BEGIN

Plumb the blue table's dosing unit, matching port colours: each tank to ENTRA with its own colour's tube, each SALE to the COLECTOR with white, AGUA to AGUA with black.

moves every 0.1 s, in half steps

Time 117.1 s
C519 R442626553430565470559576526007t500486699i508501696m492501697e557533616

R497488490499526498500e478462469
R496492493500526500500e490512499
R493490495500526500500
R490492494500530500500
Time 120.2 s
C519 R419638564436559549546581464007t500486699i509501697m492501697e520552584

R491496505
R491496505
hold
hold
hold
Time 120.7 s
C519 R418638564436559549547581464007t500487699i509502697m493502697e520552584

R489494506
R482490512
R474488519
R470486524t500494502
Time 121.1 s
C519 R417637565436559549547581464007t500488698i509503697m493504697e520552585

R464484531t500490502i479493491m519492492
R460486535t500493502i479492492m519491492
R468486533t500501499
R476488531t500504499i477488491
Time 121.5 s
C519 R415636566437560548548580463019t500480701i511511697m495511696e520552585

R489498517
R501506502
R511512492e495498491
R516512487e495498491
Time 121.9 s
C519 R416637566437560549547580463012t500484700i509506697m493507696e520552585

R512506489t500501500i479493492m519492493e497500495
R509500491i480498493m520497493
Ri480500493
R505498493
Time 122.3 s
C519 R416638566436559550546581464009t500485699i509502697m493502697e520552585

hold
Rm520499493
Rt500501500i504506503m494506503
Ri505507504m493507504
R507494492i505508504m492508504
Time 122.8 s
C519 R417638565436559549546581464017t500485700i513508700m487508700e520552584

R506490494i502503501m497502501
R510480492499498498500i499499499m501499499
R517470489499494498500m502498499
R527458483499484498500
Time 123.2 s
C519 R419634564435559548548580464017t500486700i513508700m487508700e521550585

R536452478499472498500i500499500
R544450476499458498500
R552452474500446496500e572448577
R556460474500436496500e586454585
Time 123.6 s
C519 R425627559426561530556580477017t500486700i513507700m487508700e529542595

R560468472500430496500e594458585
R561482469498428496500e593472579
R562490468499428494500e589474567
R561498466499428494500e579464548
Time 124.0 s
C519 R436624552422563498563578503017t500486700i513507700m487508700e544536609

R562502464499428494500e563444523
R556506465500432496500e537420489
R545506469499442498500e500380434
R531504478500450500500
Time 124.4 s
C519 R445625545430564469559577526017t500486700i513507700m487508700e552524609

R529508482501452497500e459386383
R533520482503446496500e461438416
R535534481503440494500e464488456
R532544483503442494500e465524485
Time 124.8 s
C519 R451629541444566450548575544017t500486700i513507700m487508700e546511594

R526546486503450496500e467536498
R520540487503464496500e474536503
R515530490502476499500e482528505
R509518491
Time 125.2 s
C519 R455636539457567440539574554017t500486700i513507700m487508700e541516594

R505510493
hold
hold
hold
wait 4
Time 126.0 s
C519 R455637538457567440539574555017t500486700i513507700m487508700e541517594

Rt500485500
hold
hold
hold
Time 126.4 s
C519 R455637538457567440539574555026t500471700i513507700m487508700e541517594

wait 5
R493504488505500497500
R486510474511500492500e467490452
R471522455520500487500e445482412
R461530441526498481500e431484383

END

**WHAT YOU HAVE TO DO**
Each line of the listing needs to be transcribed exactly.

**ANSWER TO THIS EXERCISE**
Plumb the blue table's dosing unit, matching port colours: each tank to ENTRA with its own colour's tube, each SALE to the COLECTOR with white, AGUA to AGUA with black.

moves every 0.1 s, in half steps

Time 117.1 s
C519 R442626553430565470559576526007t500486699i508501696m492501697e557533616

R497488490499526498500e478462469
R496492493500526500500e490512499
R493490495500526500500
R490492494500530500500
Time 120.2 s
C519 R419638564436559549546581464007t500486699i509501697m492501697e520552584

R491496505
R491496505
hold
hold
hold
Time 120.7 s
C519 R418638564436559549547581464007t500487699i509502697m493502697e520552584

R489494506
R482490512
R474488519
R470486524t500494502
Time 121.1 s
C519 R417637565436559549547581464007t500488698i509503697m493504697e520552585

R464484531t500490502i479493491m519492492
R460486535t500493502i479492492m519491492
R468486533t500501499
R476488531t500504499i477488491
Time 121.5 s
C519 R415636566437560548548580463019t500480701i511511697m495511696e520552585

R489498517
R501506502
R511512492e495498491
R516512487e495498491
Time 121.9 s
C519 R416637566437560549547580463012t500484700i509506697m493507696e520552585

R512506489t500501500i479493492m519492493e497500495
R509500491i480498493m520497493
Ri480500493
R505498493
Time 122.3 s
C519 R416638566436559550546581464009t500485699i509502697m493502697e520552585

hold
Rm520499493
Rt500501500i504506503m494506503
Ri505507504m493507504
R507494492i505508504m492508504
Time 122.8 s
C519 R417638565436559549546581464017t500485700i513508700m487508700e520552584

R506490494i502503501m497502501
R510480492499498498500i499499499m501499499
R517470489499494498500m502498499
R527458483499484498500
Time 123.2 s
C519 R419634564435559548548580464017t500486700i513508700m487508700e521550585

R536452478499472498500i500499500
R544450476499458498500
R552452474500446496500e572448577
R556460474500436496500e586454585
Time 123.6 s
C519 R425627559426561530556580477017t500486700i513507700m487508700e529542595

R560468472500430496500e594458585
R561482469498428496500e593472579
R562490468499428494500e589474567
R561498466499428494500e579464548
Time 124.0 s
C519 R436624552422563498563578503017t500486700i513507700m487508700e544536609

R562502464499428494500e563444523
R556506465500432496500e537420489
R545506469499442498500e500380434
R531504478500450500500
Time 124.4 s
C519 R445625545430564469559577526017t500486700i513507700m487508700e552524609

R529508482501452497500e459386383
R533520482503446496500e461438416
R535534481503440494500e464488456
R532544483503442494500e465524485
Time 124.8 s
C519 R451629541444566450548575544017t500486700i513507700m487508700e546511594

R526546486503450496500e467536498
R520540487503464496500e474536503
R515530490502476499500e482528505
R509518491
Time 125.2 s
C519 R455636539457567440539574554017t500486700i513507700m487508700e541516594

R505510493
hold
hold
hold
wait 4
Time 126.0 s
C519 R455637538457567440539574555017t500486700i513507700m487508700e541517594

Rt500485500
hold
hold
hold
Time 126.4 s
C519 R455637538457567440539574555026t500471700i513507700m487508700e541517594

wait 5
R493504488505500497500
R486510474511500492500e467490452
R471522455520500487500e445482412
R461530441526498481500e431484383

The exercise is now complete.